Sulla carta, la decisione sembra addossare al Ministro Nordio la responsabilità della scarcerazione. Nella sostanza, denuncia Baobab Experience, lo assolve: «Se la legge era scritta male, se conteneva delle lacune, allora Nordio è perdonato: la responsabilità si sposta dalla scelta politica al difetto tecnico della norma. Le nuove regole valgono solo da qui in avanti – nessuna scusa sarà più accettata in futuro – ma per ciò che è già accaduto il conto non viene presentato a nessuno».

Per l’associazione si tratta di una mossa che sa di pura “ragion di Stato”, un vero e proprio regalo costituzionale al Governo Meloni. Nei prossimi mesi l’Italia dovrà rispondere davanti alle Nazioni Unite della violazione dello Statuto della CPI proprio per aver liberato Almasri: ora l’esecutivo ha la giustificazione di cui aveva bisogno per salvare la faccia davanti alla comunità internazionale.

«Bastava un’interpretazione costituzionalmente orientata»

La verità prospettata alla Corte costituzionale da Baobab Experience insieme a Lam Magok è però un’altra. Come spiegano gli avvocati Antonello Ciervo e Francesco Romeo, «anche nell’apparente silenzio della legge italiana, era sufficiente applicare le norme dello Statuto della Corte Penale Internazionale attraverso un’interpretazione costituzionalmente orientata». Le norme dello Statuto prevedono infatti che gli atti possano arrivare alla Corte non solo per il tramite del Ministro, ma anche attraverso Interpol e polizia.

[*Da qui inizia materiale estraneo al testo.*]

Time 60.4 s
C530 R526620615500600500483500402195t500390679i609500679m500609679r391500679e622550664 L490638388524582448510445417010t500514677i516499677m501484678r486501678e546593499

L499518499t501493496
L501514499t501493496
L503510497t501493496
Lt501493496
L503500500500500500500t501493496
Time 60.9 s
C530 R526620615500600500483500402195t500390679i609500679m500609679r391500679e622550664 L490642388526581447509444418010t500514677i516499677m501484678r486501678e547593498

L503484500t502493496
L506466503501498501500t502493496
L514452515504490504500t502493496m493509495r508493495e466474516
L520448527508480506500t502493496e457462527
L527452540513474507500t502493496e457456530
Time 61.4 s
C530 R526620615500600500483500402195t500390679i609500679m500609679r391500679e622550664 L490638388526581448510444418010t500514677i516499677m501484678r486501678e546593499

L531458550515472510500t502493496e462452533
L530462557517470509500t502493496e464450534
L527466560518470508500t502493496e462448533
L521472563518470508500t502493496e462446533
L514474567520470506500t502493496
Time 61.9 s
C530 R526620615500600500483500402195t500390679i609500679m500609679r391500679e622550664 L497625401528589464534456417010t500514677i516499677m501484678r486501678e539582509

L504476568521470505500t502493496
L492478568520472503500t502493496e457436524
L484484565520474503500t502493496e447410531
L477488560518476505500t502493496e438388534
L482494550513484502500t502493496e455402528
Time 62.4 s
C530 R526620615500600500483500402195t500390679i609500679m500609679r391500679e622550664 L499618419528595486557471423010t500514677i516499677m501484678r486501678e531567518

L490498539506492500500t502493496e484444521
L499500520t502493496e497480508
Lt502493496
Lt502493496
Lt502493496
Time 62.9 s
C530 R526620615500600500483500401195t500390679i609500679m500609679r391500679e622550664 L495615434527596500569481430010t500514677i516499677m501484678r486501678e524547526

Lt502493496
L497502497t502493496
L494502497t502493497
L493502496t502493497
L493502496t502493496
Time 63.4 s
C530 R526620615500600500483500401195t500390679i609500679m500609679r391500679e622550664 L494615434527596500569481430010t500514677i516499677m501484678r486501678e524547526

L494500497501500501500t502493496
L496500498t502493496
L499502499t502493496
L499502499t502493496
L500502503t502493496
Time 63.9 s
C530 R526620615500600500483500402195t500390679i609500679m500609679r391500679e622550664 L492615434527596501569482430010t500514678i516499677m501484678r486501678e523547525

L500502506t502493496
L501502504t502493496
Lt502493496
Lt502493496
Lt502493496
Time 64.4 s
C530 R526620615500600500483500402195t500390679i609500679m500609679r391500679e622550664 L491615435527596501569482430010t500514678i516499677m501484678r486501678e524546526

Ed è proprio per questa via che gli atti erano pervenuti alla Corte d’appello di Roma in tempo utile per la decisione sulla consegna del criminale libico.

«L’articolo 3 della legge 237/2012 – proseguono i legali – rinvia, per quanto non previsto nel testo legislativo, alle norme del codice di procedura penale, tra cui l’art. 716 c.p.p., che permette l’arresto d’urgenza da parte della polizia giudiziaria e consente alla Corte d’appello di decidere in via d’urgenza sulla convalida dell’arresto e solo dopo di informare il Ministro della Giustizia».

«Del resto – concludono – ritenere che l’autorità giudiziaria possa attivarsi solo dopo un input ministeriale, ignorando un mandato d’arresto già emesso dalla CPI e trasmesso tramite Interpol, cancella il principio di leale collaborazione tra l’Italia e le Corti internazionali, riducendo la nostra adesione alla CPI a una mera scatola vuota».

Al di là dei tecnicismi, per l’associazione conclusione è politica. Se la legge è incostituzionale, Nordio non ha commesso reati – a differenza di quanto ritenuto dal Tribunale dei Ministri – e il governo italiano eviterà le sanzioni ONU.

Baobab Experience annuncia che non intende fermarsi. Insieme a Lam Magok porteranno avanti la battaglia in sede civile, con una richiesta di condanna contro il Governo italiano per aver liberato Almasri e per aver negato alle vittime il diritto di avere giustizia.